Although the Babylonians’ conception of the world was founded on mythology, their astronomical observations and forecasts were astonishingly precise. They were the first individuals known to have predicted eclipses. They could see and anticipate the relative motions of the sun, moon, Mercury, and Venus. And, like the ancient Egyptians, they accurately determined a year.

How did previous civilizations get such information without telescopes, satellites, or computers?

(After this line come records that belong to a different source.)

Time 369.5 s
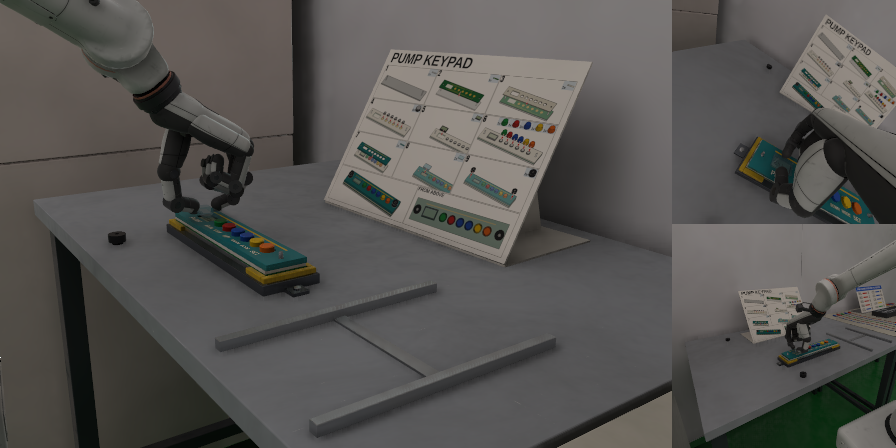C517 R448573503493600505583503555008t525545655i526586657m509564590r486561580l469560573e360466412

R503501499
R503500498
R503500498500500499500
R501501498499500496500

Through diligent observation, generational record-keeping, pattern detection, and early mathematics.

The Ancient Space Trail Continues

Even though the Babylonians’ astronomical computations were astonishingly accurate by contemporary standards, their conceptions of the cosmos differed vastly from ours. According to Arthur Koestler’s landmark history of Western cosmology, The Sleepwalkers, the Babylonians, Egyptians, and Hebrews viewed the cosmos as an oyster surrounded by water.

Koestler writes that the Babylonian sky was a solid dome through which moisture occasionally seeped as rain. At the same time, the waters below erupted to the surface as natural springs, and each day the celestial bodies performed a slow, ritualistic dance across its ceiling, entering from the east and exiting to the west.

Regarding the ancient Egyptian world, it was boxier and more rectangular. Initially, they imagined their sky as a cow, with one foot firmly planted in each corner of the Earth, or as a lady sitting on her hands and knees. Later, they compared it to a vaulted metal lid. Finally, they thought that the sun and moon deities sailed down a river that flowed along with an elevated gallery that surrounded the interior walls of the box. Galaxy art of some talented artists prevail to depict those information closely.

According to early Greek cosmology, Homer’s globe resembled a floating disc bordered by Oceanus, the vast legendary river that encompassed the Earth. But as time progressed, the ancient Greeks’ remarkable gains in understanding the structure of the cosmos spurred them to become the driving force behind Western astronomy and science creation.

Aristarchus of Samos (310 B.C. to 230 B.C. ), one of the greatest ancient astronomers, was responsible for the earliest-known heliocentric theory of the solar system, which placed the sun at the midpoint of the universe, with the Earth revolving around it once a year and rotating on its axis once a day. Describing the sun as the “centerfire” of the universe, he accurately mapped the distances of all then-known planets from it.

Sadly for Aristarchus and the development of astronomical science, Aristotle and most ancient Greek scholars rejected his heliocentric view. Instead, the Earth-centered model of the cosmos created by Claudius Ptolemy of Alexandria in 140 A.D. endured, dominating Western thought for about 1,400 years until it was eventually overthrown by Renaissance astronomer and polymath Nicolaus Copernicus in the 16th century.

Ptolemy’s geocentric model, which was not only erroneous but also mind-bogglingly complicated, did not have much going for it other than its endurance. Indeed, it was so complicated that Alfonso X, King of Castile in the 13th century, was supposed to have said, after describing it to him, “If the Lord Almighty had consulted me before beginning Creation, I would have suggested something easier.”